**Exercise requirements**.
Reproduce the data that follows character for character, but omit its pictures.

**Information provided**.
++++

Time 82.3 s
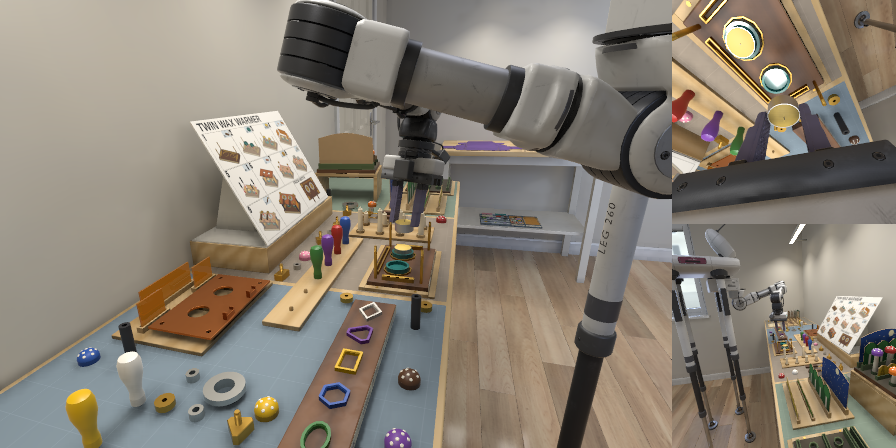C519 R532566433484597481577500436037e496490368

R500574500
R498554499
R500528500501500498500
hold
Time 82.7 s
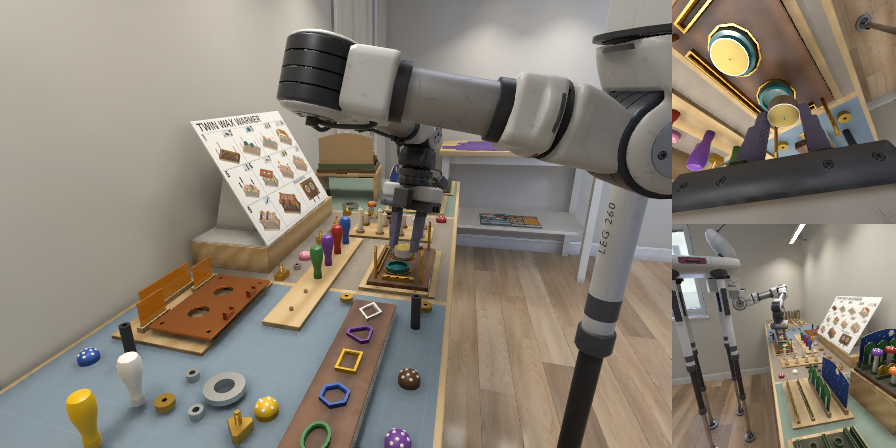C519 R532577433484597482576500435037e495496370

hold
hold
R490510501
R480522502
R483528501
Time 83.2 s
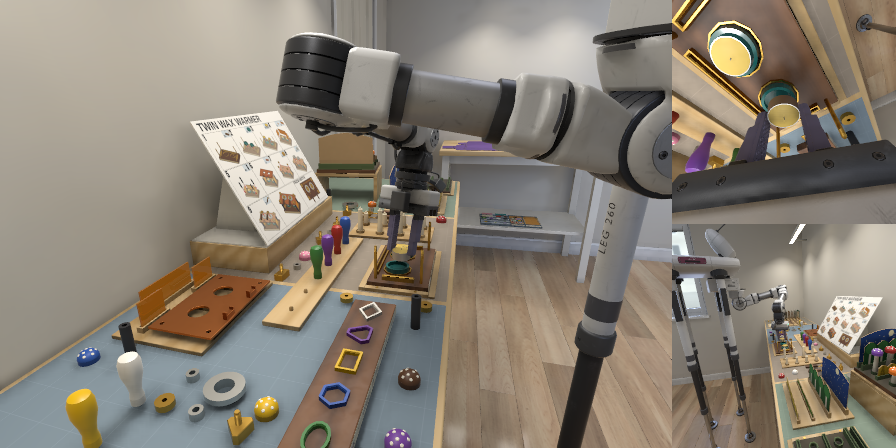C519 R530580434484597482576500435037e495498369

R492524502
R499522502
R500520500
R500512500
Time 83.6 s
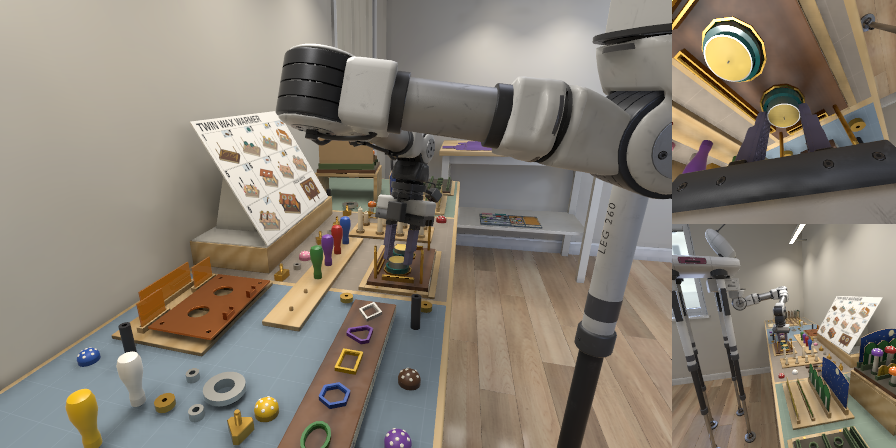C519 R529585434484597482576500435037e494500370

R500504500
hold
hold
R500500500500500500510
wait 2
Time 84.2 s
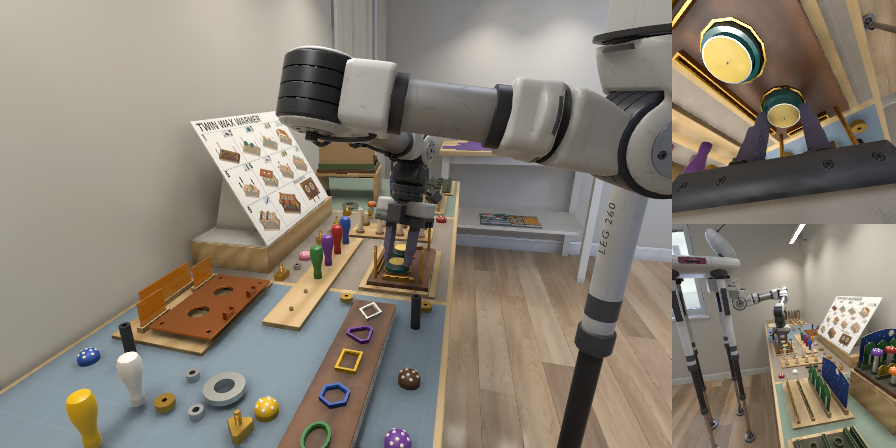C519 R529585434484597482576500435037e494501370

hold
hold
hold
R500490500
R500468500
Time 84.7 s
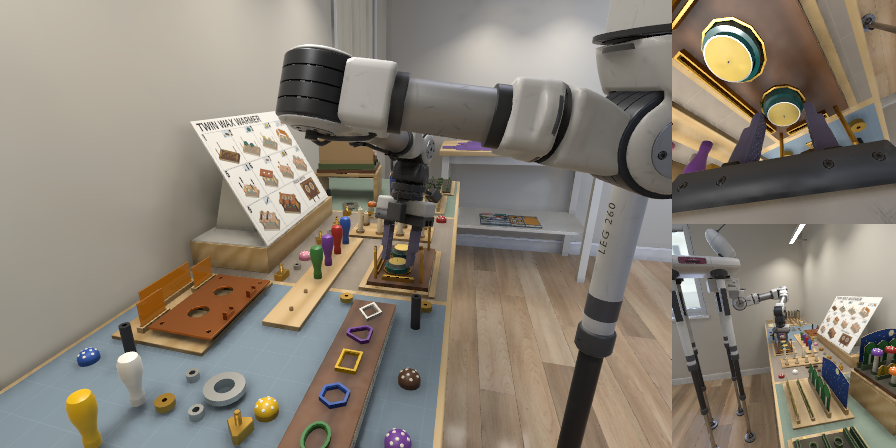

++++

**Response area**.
Time 82.3 s
C519 R532566433484597481577500436037e496490368

R500574500
R498554499
R500528500501500498500
hold
Time 82.7 s
C519 R532577433484597482576500435037e495496370

hold
hold
R490510501
R480522502
R483528501
Time 83.2 s
C519 R530580434484597482576500435037e495498369

R492524502
R499522502
R500520500
R500512500
Time 83.6 s
C519 R529585434484597482576500435037e494500370

R500504500
hold
hold
R500500500500500500510
wait 2
Time 84.2 s
C519 R529585434484597482576500435037e494501370

hold
hold
hold
R500490500
R500468500
Time 84.7 s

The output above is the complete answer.